The collapse of the Minneapolis I-35 bridge
Friday, August 3rd, 2007It has been nearly two days since the I-35 bridge over the Mississippi River in Minneapolis fell. According to the latest reports, five bodies have been recovered and eight people are still missing. Many more have been injured. And all of us have been amazed that something we took for granted, the support under us while traveling across a major bridge, could so rapidly vanish.
In the time since the catastrophe, a number of friends from other parts of the country have contacted me to check on our safety. Fortunately, my family and I were nowhere near the bridge when it fell. As yet I’m not aware of anyone I know having been involved in the accident.
I’ve been thinking about times that I crossed that bridge. I did so quite often when I was a student at the University of Minnesota in the 1980’s, since it’s near the university’s Minneapolis campus. When I imagine crossing that bridge in a car, it’s as a younger version of myself, driving south with downtown Minneapolis to my right.

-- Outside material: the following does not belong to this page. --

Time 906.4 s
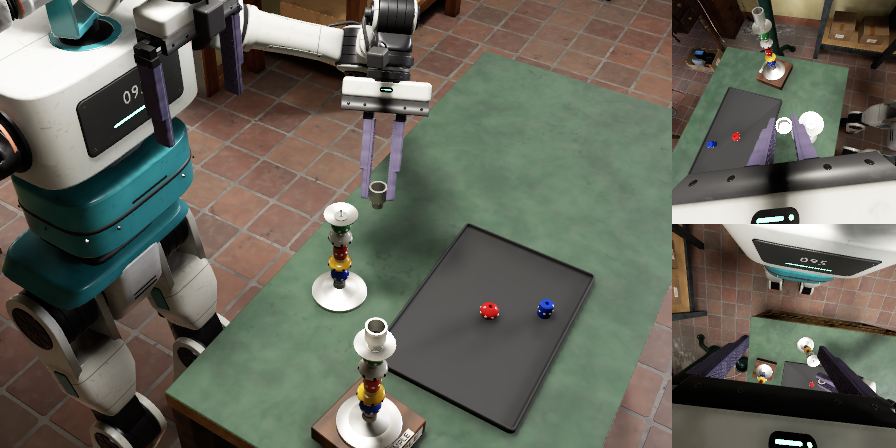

I’ve also been thinking about how a bridge like this one - a “steel-arched deck-truss bridge,” according to a StarTribune graphic - is largely invisible to us as we travel over it. In the case of a suspension bridge, we can see the giant cables that support us.
There is another bridge just downriver from the fallen bridge. It’s the 10th Avenue bridge, visible in photos as an attractive, white-arched bridge. I used to walk across it to the university’s west bank campus when I lived on 10th Avenue as a student. I didn’t pay much attention to the bridge not far away to the west, the I-35 bridge.
In fact as news reports showed the photos and video of the bridge, for some reason I pictured different bridges further downriver, bridges I had lived near and used more recently and more often. Only as I learned and talked about it more did I envision the correct bridge in the correct location - that is, envision the former bridge and its former location.
The I-35 bridge - or, more accurately, its wreckage - is no longer invisible to me. Its catastrophic failure has made its former presence remembered and known. I wish that it would have remained only half-remembered and still standing, still ignored by people traveling happily over it.